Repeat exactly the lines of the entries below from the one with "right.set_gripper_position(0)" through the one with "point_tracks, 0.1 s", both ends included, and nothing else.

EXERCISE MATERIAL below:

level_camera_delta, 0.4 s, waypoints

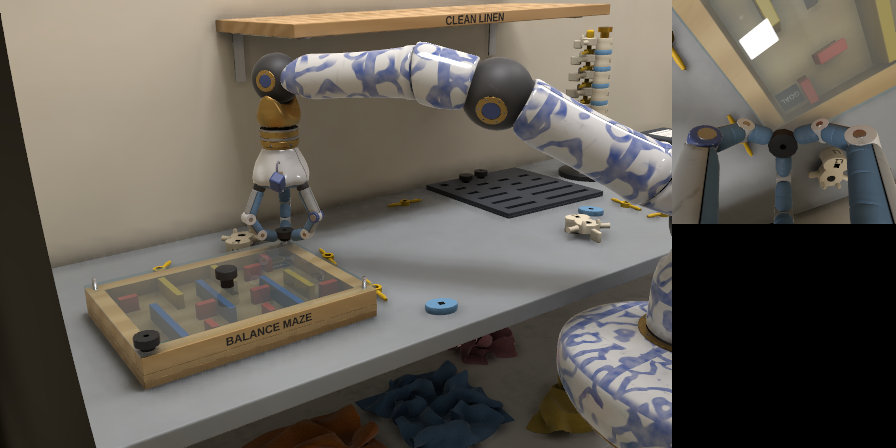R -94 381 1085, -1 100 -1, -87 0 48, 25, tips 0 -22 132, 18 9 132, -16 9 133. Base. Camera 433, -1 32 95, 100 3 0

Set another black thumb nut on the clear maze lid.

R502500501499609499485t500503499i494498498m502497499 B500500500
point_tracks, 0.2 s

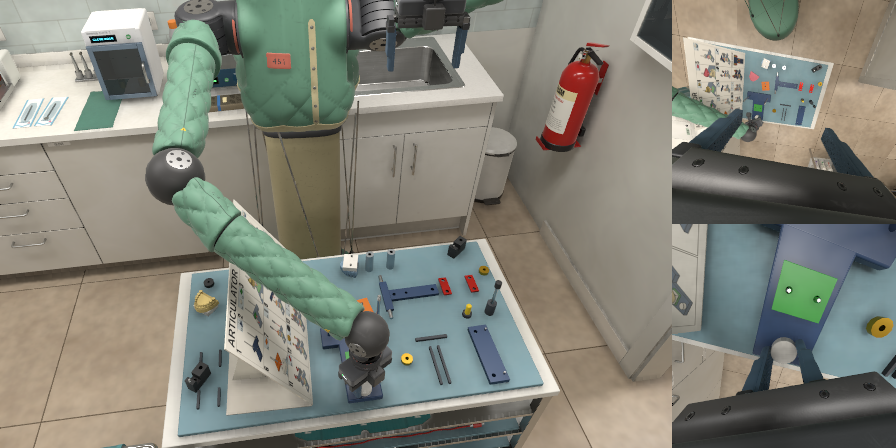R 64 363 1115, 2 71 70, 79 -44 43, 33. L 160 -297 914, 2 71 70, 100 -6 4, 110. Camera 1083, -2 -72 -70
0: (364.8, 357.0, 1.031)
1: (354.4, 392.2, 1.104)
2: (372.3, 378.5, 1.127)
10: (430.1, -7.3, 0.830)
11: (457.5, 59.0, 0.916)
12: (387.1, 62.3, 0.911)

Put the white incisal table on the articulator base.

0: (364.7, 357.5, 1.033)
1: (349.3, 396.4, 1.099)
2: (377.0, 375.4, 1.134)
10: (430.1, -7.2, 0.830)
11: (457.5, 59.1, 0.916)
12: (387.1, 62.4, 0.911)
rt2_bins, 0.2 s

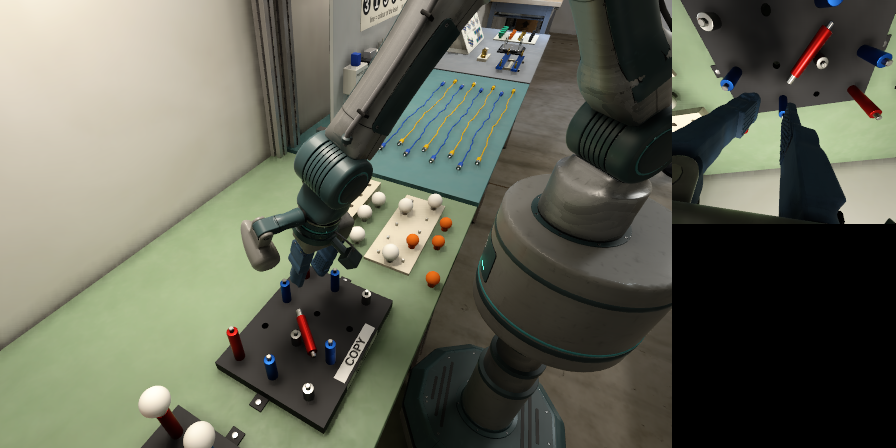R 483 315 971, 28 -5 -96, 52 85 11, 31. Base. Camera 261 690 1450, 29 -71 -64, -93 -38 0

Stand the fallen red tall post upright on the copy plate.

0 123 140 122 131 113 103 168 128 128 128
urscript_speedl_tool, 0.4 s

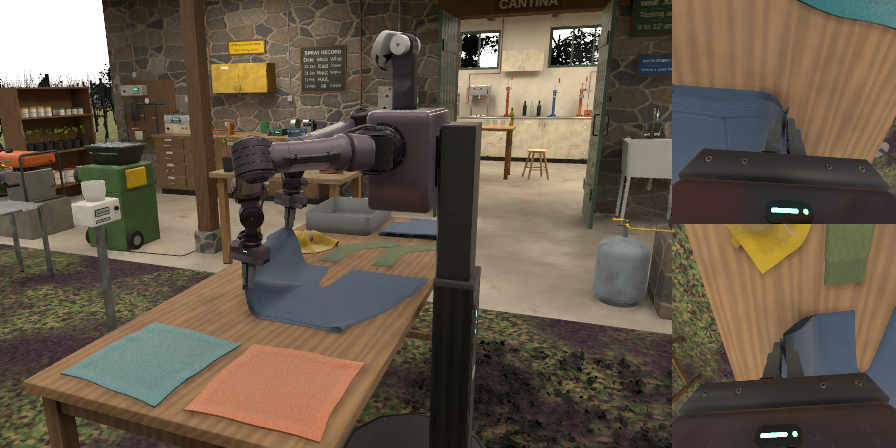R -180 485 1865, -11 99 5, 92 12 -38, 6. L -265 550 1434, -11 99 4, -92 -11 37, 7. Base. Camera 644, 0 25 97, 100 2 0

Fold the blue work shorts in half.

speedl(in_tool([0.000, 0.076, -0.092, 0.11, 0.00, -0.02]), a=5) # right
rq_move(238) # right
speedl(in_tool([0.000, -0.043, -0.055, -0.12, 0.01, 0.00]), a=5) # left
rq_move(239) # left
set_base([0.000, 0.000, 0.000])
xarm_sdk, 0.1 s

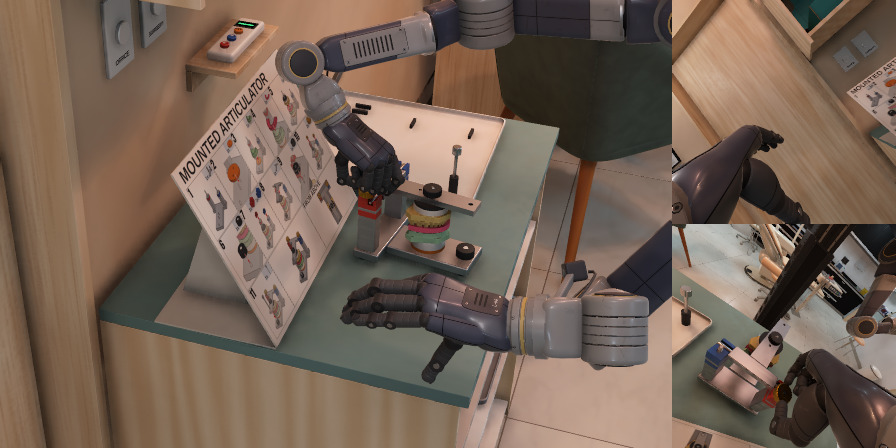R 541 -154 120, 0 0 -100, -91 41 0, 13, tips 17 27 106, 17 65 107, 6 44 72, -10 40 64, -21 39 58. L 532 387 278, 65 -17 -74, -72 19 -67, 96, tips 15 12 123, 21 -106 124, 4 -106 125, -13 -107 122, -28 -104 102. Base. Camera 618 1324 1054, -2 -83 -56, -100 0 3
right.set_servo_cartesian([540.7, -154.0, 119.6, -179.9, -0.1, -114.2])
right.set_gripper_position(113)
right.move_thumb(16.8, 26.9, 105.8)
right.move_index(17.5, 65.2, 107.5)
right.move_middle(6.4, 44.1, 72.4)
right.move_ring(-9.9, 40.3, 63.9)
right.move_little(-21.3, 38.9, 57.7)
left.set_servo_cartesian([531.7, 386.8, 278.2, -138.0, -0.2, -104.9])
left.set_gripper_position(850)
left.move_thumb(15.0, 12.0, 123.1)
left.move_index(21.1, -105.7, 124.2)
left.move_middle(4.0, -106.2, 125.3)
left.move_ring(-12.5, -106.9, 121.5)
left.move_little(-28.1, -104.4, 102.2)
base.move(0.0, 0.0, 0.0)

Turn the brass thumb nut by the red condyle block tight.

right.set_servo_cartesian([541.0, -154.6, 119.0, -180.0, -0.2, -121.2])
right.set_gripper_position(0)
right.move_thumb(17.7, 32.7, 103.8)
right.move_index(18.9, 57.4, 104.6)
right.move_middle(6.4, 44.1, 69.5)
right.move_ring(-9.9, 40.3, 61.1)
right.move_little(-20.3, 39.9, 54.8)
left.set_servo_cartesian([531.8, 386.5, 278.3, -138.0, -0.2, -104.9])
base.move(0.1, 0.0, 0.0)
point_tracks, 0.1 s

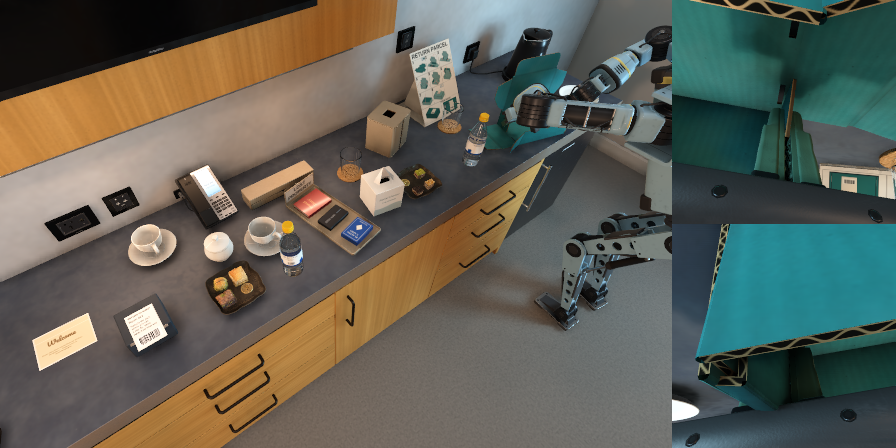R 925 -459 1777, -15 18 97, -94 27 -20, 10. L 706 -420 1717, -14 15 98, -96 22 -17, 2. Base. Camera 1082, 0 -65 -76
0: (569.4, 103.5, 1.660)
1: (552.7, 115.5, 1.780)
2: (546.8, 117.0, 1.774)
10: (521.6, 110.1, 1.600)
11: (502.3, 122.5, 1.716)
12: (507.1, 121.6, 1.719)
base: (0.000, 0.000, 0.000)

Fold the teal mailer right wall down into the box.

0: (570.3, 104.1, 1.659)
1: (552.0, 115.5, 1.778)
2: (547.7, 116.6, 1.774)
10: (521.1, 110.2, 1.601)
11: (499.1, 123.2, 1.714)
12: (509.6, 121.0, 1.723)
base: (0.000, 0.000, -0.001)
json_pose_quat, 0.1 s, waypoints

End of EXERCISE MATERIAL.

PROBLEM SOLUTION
right.set_gripper_position(0)
right.move_thumb(17.7, 32.7, 103.8)
right.move_index(18.9, 57.4, 104.6)
right.move_middle(6.4, 44.1, 69.5)
right.move_ring(-9.9, 40.3, 61.1)
right.move_little(-20.3, 39.9, 54.8)
left.set_servo_cartesian([531.8, 386.5, 278.3, -138.0, -0.2, -104.9])
base.move(0.1, 0.0, 0.0)
point_tracks, 0.1 s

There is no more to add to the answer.